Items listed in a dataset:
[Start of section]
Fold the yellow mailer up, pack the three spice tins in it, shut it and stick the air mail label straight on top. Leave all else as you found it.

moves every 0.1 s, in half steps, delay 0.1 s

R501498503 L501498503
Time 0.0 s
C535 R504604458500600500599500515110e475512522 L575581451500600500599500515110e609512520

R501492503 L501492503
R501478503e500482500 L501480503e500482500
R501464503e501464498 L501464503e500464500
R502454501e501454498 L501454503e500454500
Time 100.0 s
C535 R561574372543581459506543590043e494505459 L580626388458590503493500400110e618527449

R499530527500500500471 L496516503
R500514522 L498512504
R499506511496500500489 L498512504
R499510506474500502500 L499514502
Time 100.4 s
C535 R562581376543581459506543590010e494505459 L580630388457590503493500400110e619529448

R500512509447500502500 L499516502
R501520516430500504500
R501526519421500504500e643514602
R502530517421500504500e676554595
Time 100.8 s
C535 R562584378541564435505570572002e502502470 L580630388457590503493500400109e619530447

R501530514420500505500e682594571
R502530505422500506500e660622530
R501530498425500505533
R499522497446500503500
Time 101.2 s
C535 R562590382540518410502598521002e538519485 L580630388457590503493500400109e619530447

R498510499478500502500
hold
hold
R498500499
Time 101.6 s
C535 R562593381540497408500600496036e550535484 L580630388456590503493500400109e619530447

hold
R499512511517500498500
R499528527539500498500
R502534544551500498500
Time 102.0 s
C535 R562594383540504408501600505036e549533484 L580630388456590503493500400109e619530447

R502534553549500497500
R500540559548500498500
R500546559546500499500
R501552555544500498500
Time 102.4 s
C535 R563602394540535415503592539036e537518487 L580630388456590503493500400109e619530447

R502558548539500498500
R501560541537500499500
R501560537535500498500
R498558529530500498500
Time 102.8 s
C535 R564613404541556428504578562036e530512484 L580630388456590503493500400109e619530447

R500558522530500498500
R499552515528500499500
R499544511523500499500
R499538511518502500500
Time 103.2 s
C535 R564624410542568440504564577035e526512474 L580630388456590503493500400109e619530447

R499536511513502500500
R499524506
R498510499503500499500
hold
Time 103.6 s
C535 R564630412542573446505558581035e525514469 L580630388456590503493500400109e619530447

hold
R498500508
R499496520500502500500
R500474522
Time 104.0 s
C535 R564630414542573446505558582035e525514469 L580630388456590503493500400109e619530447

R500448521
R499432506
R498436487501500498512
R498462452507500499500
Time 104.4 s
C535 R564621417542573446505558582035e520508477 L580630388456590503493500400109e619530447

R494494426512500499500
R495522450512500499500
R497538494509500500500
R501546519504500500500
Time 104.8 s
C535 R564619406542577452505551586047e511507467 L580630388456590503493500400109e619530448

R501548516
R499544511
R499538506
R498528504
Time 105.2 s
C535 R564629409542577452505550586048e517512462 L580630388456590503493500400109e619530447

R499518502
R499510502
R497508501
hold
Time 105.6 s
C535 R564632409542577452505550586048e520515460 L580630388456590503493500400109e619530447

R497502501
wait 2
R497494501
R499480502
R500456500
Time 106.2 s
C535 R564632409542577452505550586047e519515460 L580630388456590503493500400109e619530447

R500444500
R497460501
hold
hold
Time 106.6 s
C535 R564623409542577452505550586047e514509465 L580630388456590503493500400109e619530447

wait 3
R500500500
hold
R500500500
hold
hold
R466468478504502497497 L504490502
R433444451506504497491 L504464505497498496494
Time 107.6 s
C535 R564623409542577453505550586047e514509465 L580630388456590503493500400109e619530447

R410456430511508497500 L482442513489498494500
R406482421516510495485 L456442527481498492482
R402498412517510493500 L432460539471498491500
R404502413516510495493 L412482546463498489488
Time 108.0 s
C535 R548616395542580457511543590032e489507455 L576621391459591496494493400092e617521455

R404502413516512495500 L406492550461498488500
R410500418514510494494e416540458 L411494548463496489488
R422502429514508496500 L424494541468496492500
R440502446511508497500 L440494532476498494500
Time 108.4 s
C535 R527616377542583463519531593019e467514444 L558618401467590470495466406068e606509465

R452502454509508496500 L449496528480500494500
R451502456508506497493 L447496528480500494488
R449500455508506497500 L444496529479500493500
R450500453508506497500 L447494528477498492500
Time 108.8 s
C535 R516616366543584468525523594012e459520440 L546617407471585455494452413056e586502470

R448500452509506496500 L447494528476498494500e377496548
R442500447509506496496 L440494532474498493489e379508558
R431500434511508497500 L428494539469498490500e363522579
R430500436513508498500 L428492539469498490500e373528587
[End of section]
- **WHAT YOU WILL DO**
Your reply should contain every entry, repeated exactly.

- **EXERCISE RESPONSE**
Fold the yellow mailer up, pack the three spice tins in it, shut it and stick the air mail label straight on top. Leave all else as you found it.

moves every 0.1 s, in half steps, delay 0.1 s

R501498503 L501498503
Time 0.0 s
C535 R504604458500600500599500515110e475512522 L575581451500600500599500515110e609512520

R501492503 L501492503
R501478503e500482500 L501480503e500482500
R501464503e501464498 L501464503e500464500
R502454501e501454498 L501454503e500454500
Time 100.0 s
C535 R561574372543581459506543590043e494505459 L580626388458590503493500400110e618527449

R499530527500500500471 L496516503
R500514522 L498512504
R499506511496500500489 L498512504
R499510506474500502500 L499514502
Time 100.4 s
C535 R562581376543581459506543590010e494505459 L580630388457590503493500400110e619529448

R500512509447500502500 L499516502
R501520516430500504500
R501526519421500504500e643514602
R502530517421500504500e676554595
Time 100.8 s
C535 R562584378541564435505570572002e502502470 L580630388457590503493500400109e619530447

R501530514420500505500e682594571
R502530505422500506500e660622530
R501530498425500505533
R499522497446500503500
Time 101.2 s
C535 R562590382540518410502598521002e538519485 L580630388457590503493500400109e619530447

R498510499478500502500
hold
hold
R498500499
Time 101.6 s
C535 R562593381540497408500600496036e550535484 L580630388456590503493500400109e619530447

hold
R499512511517500498500
R499528527539500498500
R502534544551500498500
Time 102.0 s
C535 R562594383540504408501600505036e549533484 L580630388456590503493500400109e619530447

R502534553549500497500
R500540559548500498500
R500546559546500499500
R501552555544500498500
Time 102.4 s
C535 R563602394540535415503592539036e537518487 L580630388456590503493500400109e619530447

R502558548539500498500
R501560541537500499500
R501560537535500498500
R498558529530500498500
Time 102.8 s
C535 R564613404541556428504578562036e530512484 L580630388456590503493500400109e619530447

R500558522530500498500
R499552515528500499500
R499544511523500499500
R499538511518502500500
Time 103.2 s
C535 R564624410542568440504564577035e526512474 L580630388456590503493500400109e619530447

R499536511513502500500
R499524506
R498510499503500499500
hold
Time 103.6 s
C535 R564630412542573446505558581035e525514469 L580630388456590503493500400109e619530447

hold
R498500508
R499496520500502500500
R500474522
Time 104.0 s
C535 R564630414542573446505558582035e525514469 L580630388456590503493500400109e619530447

R500448521
R499432506
R498436487501500498512
R498462452507500499500
Time 104.4 s
C535 R564621417542573446505558582035e520508477 L580630388456590503493500400109e619530447

R494494426512500499500
R495522450512500499500
R497538494509500500500
R501546519504500500500
Time 104.8 s
C535 R564619406542577452505551586047e511507467 L580630388456590503493500400109e619530448

R501548516
R499544511
R499538506
R498528504
Time 105.2 s
C535 R564629409542577452505550586048e517512462 L580630388456590503493500400109e619530447

R499518502
R499510502
R497508501
hold
Time 105.6 s
C535 R564632409542577452505550586048e520515460 L580630388456590503493500400109e619530447

R497502501
wait 2
R497494501
R499480502
R500456500
Time 106.2 s
C535 R564632409542577452505550586047e519515460 L580630388456590503493500400109e619530447

R500444500
R497460501
hold
hold
Time 106.6 s
C535 R564623409542577452505550586047e514509465 L580630388456590503493500400109e619530447

wait 3
R500500500
hold
R500500500
hold
hold
R466468478504502497497 L504490502
R433444451506504497491 L504464505497498496494
Time 107.6 s
C535 R564623409542577453505550586047e514509465 L580630388456590503493500400109e619530447

R410456430511508497500 L482442513489498494500
R406482421516510495485 L456442527481498492482
R402498412517510493500 L432460539471498491500
R404502413516510495493 L412482546463498489488
Time 108.0 s
C535 R548616395542580457511543590032e489507455 L576621391459591496494493400092e617521455

R404502413516512495500 L406492550461498488500
R410500418514510494494e416540458 L411494548463496489488
R422502429514508496500 L424494541468496492500
R440502446511508497500 L440494532476498494500
Time 108.4 s
C535 R527616377542583463519531593019e467514444 L558618401467590470495466406068e606509465

R452502454509508496500 L449496528480500494500
R451502456508506497493 L447496528480500494488
R449500455508506497500 L444496529479500493500
R450500453508506497500 L447494528477498492500
Time 108.8 s
C535 R516616366543584468525523594012e459520440 L546617407471585455494452413056e586502470

R448500452509506496500 L447494528476498494500e377496548
R442500447509506496496 L440494532474498493489e379508558
R431500434511508497500 L428494539469498490500e363522579
R430500436513508498500 L428492539469498490500e373528587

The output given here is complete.